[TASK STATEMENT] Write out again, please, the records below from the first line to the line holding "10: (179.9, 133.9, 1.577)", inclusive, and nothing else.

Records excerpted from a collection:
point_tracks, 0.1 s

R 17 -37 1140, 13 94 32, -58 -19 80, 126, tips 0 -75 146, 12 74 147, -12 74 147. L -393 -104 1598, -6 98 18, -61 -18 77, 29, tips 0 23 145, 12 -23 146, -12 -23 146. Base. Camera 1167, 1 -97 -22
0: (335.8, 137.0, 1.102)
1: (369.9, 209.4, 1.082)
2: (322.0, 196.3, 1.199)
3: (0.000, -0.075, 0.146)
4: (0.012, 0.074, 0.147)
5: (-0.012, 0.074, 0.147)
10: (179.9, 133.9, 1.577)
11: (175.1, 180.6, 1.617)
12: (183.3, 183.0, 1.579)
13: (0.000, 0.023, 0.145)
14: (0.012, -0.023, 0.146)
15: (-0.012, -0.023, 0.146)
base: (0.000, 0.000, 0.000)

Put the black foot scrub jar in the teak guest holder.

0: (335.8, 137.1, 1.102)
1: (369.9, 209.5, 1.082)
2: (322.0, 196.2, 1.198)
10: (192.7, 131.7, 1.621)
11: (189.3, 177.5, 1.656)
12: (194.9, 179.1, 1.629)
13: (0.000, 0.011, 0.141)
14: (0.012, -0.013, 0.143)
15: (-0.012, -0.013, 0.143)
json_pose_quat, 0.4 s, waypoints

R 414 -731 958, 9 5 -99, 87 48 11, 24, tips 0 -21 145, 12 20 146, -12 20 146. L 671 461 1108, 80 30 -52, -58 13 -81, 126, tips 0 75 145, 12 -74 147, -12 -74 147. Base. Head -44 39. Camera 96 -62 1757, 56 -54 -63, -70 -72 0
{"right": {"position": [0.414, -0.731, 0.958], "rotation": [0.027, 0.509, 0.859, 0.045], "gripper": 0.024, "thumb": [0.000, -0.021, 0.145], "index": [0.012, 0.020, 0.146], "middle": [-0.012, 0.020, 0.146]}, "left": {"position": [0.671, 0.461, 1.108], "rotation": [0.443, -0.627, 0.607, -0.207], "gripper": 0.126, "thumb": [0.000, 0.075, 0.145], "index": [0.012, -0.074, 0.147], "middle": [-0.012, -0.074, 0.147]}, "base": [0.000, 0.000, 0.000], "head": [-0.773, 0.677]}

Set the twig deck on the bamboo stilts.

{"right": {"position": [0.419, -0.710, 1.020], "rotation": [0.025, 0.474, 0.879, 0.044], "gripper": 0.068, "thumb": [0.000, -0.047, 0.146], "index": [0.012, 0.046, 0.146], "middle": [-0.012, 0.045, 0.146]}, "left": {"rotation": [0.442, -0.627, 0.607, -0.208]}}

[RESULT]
point_tracks, 0.1 s

R 17 -37 1140, 13 94 32, -58 -19 80, 126, tips 0 -75 146, 12 74 147, -12 74 147. L -393 -104 1598, -6 98 18, -61 -18 77, 29, tips 0 23 145, 12 -23 146, -12 -23 146. Base. Camera 1167, 1 -97 -22
0: (335.8, 137.0, 1.102)
1: (369.9, 209.4, 1.082)
2: (322.0, 196.3, 1.199)
3: (0.000, -0.075, 0.146)
4: (0.012, 0.074, 0.147)
5: (-0.012, 0.074, 0.147)
10: (179.9, 133.9, 1.577)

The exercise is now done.